Approximately, a week before the publication of our paper and the paper from MGH, a short communication demonstrating fMRI in the human motor cortex appeared in press (Bandettini et al. 1992). This is also one of the first papers demonstrating fMRI; the authors of this paper were apparently inspired by Tom Brady’s talk at the August 1991 SMRM annual meeting and started working on the project subsequent to that meeting (Bandettini 2012; Bandettini et al. 1992; also see chapter by Bandettini in this book).
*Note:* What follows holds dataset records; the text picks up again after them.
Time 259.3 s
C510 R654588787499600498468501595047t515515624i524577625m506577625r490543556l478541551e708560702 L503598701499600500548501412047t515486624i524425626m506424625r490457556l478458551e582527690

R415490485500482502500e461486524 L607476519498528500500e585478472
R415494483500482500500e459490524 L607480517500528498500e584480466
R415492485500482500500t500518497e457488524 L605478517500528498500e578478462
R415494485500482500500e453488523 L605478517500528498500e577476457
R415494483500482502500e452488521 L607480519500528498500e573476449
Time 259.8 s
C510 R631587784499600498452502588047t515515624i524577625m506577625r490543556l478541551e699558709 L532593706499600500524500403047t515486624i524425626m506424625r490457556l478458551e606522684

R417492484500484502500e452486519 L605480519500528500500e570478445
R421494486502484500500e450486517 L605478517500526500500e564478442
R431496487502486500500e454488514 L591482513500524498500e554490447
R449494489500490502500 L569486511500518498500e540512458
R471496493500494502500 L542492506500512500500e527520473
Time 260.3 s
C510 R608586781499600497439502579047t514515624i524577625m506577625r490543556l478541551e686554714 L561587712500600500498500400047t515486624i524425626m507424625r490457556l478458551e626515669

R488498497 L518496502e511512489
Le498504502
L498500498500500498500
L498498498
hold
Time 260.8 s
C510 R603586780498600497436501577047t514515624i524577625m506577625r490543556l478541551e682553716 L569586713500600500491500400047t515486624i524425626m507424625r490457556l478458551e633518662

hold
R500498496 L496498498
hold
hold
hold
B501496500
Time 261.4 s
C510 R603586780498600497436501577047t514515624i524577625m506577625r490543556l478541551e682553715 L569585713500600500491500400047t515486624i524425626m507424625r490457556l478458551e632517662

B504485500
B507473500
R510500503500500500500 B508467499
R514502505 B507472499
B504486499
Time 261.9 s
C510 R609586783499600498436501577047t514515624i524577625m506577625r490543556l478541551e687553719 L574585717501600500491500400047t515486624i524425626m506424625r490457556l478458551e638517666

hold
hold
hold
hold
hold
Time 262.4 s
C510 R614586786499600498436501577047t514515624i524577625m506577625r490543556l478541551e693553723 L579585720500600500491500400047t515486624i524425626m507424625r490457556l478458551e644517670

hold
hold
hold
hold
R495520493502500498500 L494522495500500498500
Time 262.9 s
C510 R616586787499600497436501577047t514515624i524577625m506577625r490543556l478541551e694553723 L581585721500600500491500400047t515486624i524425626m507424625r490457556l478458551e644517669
Clearly, in the two decades since its discovery, BOLD fMRI has led to a revolution in the ability to visualize human brain activity, going from the early experiments demonstrating relatively coarse images of activity in the visual cortex to mapping cortical columns, constructing mental experiences of an individual, and defining functional connections among different brain regions (these are all topics that are covered by chapters in this book). The huge impact fMRI has already had in the study of human brain function continues to increase rapidly due to improved instrumentation (in particular the introduction of ultrahigh (7 T and above) magnetic fields), new data acquisition methods that enable whole brain, high-resolution images in approximately a second and innovative data analysis methods. All of this has been possible by the fortuitous combination of the fact that we are endowed with a complex paramagnetic molecule sequestered in our blood vessels, and that neuronal activity has spatially specific metabolic and physiologic consequences.